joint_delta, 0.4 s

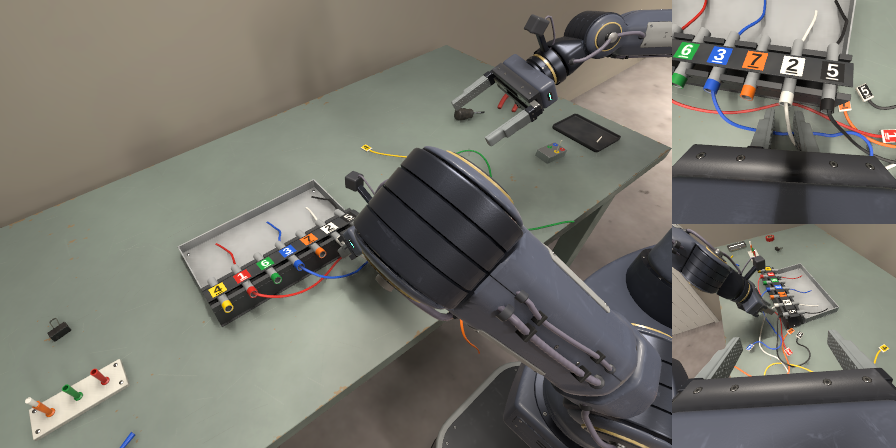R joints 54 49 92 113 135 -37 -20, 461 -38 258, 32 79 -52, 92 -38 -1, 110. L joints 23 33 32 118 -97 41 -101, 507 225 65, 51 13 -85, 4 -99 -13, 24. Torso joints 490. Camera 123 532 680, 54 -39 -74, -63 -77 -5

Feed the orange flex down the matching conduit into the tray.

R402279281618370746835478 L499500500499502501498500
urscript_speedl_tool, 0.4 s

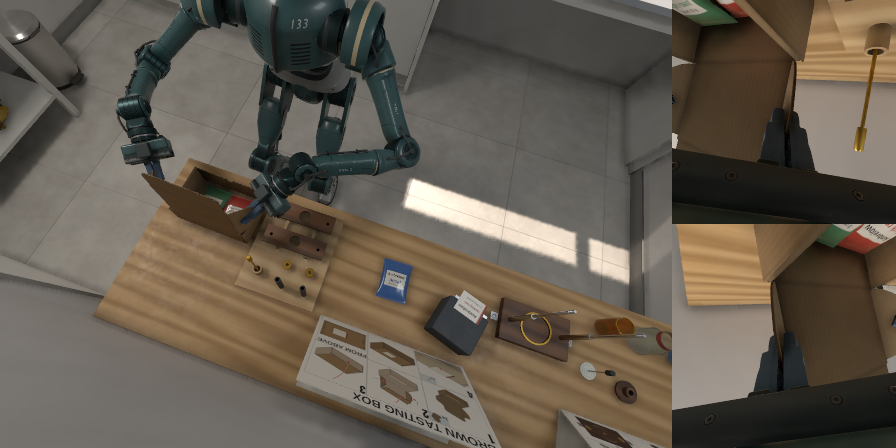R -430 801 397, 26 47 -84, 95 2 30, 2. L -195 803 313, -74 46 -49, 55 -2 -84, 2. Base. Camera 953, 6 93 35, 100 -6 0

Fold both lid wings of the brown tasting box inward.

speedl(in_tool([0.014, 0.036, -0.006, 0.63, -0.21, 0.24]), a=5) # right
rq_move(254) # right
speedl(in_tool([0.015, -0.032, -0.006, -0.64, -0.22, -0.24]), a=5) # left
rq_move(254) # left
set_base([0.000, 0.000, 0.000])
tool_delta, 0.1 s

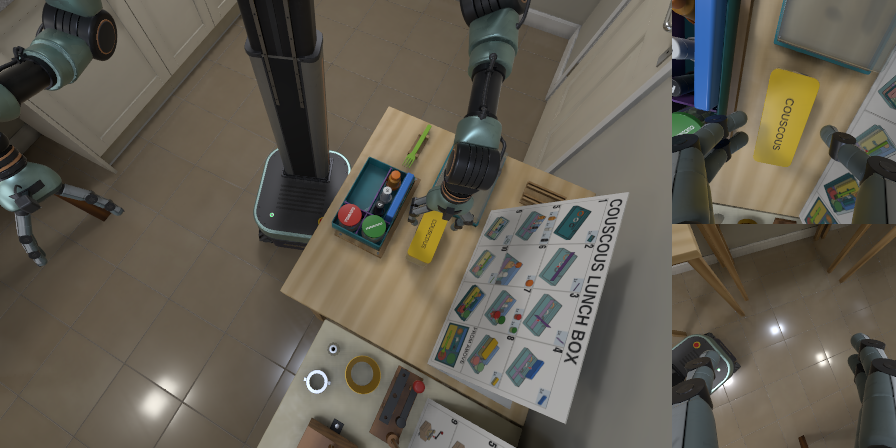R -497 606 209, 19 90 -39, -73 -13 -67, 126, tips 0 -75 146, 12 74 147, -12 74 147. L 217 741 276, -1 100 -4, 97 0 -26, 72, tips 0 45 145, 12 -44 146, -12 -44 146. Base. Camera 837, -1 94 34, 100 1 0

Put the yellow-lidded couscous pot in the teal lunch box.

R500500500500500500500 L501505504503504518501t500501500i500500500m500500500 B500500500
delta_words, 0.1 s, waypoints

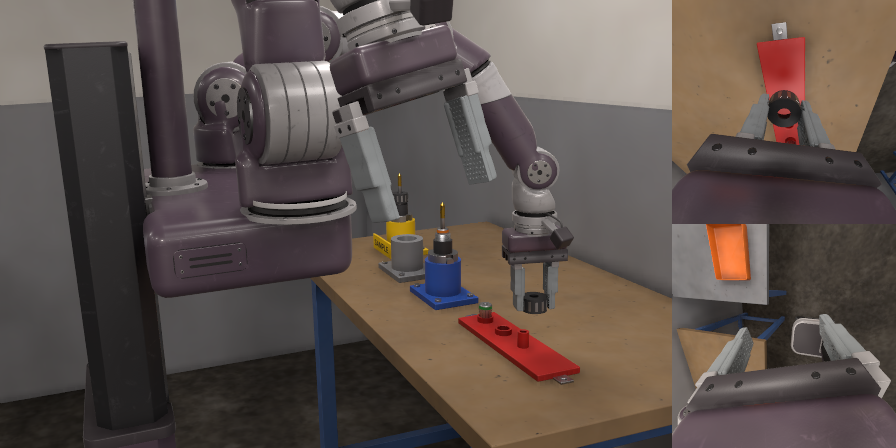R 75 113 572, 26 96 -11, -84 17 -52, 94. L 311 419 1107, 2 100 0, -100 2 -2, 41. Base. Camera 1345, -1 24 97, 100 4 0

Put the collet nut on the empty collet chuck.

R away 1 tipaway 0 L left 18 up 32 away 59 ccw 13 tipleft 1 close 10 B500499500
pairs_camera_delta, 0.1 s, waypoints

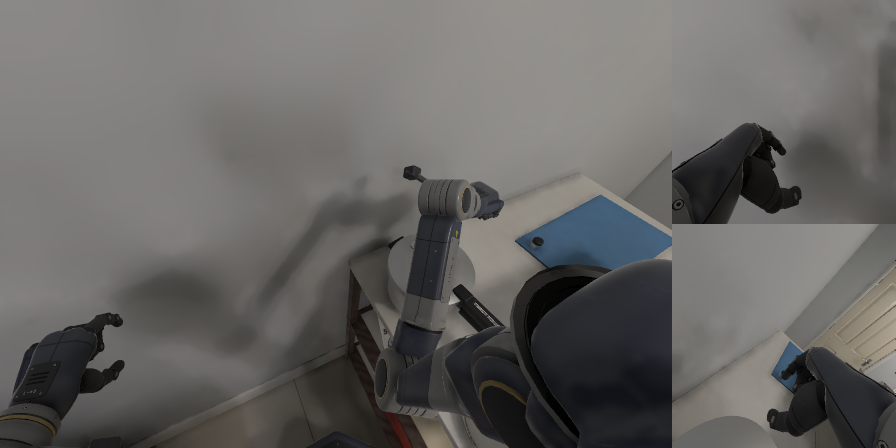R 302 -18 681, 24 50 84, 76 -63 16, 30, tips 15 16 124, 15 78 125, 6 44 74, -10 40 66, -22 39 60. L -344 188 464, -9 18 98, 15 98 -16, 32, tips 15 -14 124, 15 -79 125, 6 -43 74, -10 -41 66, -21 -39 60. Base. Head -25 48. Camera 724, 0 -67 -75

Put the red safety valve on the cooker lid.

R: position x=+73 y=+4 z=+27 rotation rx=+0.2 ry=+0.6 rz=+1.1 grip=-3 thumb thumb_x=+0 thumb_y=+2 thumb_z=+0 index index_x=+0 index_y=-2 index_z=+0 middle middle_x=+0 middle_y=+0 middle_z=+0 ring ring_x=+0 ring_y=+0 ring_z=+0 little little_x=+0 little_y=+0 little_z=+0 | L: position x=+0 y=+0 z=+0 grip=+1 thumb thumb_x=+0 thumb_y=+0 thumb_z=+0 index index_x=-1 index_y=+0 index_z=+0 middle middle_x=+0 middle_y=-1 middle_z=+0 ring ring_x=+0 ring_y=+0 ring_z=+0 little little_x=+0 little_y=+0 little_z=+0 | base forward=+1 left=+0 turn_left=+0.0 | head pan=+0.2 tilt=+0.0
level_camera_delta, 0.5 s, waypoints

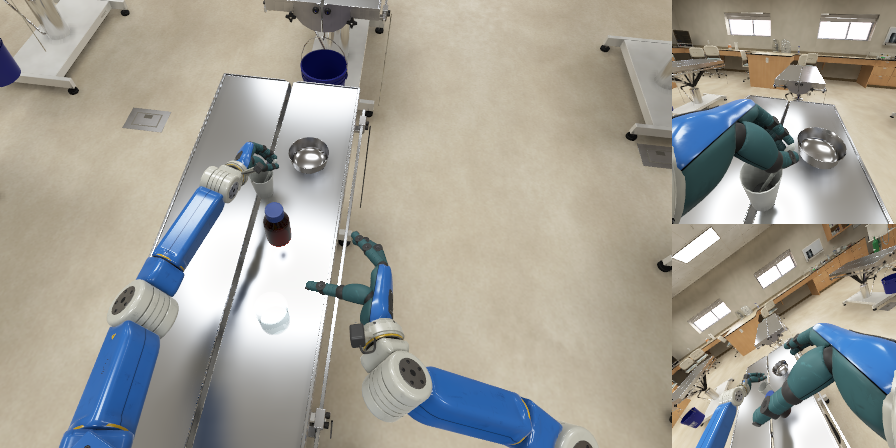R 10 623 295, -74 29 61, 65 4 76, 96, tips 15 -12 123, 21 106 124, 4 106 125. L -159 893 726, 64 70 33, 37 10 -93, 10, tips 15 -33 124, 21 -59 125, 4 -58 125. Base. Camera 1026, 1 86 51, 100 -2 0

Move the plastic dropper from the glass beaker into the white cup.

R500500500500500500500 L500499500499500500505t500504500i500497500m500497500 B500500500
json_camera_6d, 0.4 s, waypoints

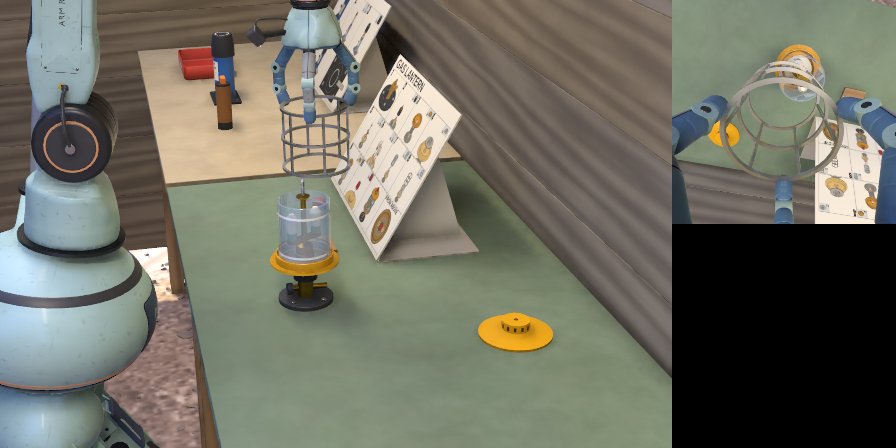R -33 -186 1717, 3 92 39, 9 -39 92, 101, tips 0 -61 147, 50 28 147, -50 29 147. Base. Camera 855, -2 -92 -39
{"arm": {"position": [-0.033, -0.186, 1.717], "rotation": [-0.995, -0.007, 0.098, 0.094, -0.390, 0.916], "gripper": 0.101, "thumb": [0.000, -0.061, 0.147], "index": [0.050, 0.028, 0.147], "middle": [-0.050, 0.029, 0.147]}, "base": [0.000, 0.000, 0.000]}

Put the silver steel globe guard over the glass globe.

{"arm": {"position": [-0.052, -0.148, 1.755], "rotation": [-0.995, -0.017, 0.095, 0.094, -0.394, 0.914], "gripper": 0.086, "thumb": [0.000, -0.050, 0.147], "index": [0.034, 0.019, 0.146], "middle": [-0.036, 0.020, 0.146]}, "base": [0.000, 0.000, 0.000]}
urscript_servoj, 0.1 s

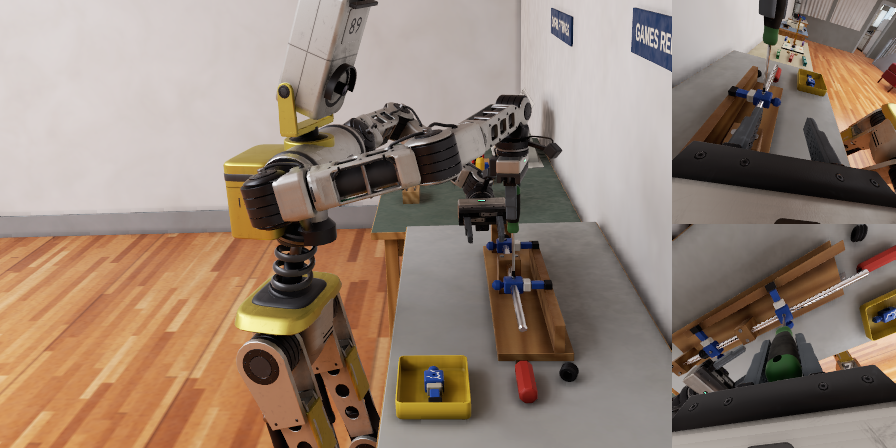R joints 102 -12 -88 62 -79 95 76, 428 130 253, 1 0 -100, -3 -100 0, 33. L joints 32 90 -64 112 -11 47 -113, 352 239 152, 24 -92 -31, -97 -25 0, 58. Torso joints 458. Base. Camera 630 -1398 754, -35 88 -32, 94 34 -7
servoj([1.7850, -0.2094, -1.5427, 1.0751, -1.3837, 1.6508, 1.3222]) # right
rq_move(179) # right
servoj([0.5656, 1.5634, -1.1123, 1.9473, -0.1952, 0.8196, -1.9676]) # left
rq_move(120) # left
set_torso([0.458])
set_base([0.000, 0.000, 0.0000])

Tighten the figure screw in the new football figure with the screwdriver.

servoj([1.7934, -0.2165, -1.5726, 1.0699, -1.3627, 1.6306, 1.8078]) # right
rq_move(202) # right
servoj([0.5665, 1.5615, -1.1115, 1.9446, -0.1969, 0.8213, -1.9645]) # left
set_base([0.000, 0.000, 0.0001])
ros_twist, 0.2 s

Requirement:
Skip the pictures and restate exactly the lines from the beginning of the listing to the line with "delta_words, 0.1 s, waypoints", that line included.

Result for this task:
joint_delta, 0.4 s

R joints 54 49 92 113 135 -37 -20, 461 -38 258, 32 79 -52, 92 -38 -1, 110. L joints 23 33 32 118 -97 41 -101, 507 225 65, 51 13 -85, 4 -99 -13, 24. Torso joints 490. Camera 123 532 680, 54 -39 -74, -63 -77 -5

Feed the orange flex down the matching conduit into the tray.

R402279281618370746835478 L499500500499502501498500
urscript_speedl_tool, 0.4 s

R -430 801 397, 26 47 -84, 95 2 30, 2. L -195 803 313, -74 46 -49, 55 -2 -84, 2. Base. Camera 953, 6 93 35, 100 -6 0

Fold both lid wings of the brown tasting box inward.

speedl(in_tool([0.014, 0.036, -0.006, 0.63, -0.21, 0.24]), a=5) # right
rq_move(254) # right
speedl(in_tool([0.015, -0.032, -0.006, -0.64, -0.22, -0.24]), a=5) # left
rq_move(254) # left
set_base([0.000, 0.000, 0.000])
tool_delta, 0.1 s

R -497 606 209, 19 90 -39, -73 -13 -67, 126, tips 0 -75 146, 12 74 147, -12 74 147. L 217 741 276, -1 100 -4, 97 0 -26, 72, tips 0 45 145, 12 -44 146, -12 -44 146. Base. Camera 837, -1 94 34, 100 1 0

Put the yellow-lidded couscous pot in the teal lunch box.

R500500500500500500500 L501505504503504518501t500501500i500500500m500500500 B500500500
delta_words, 0.1 s, waypoints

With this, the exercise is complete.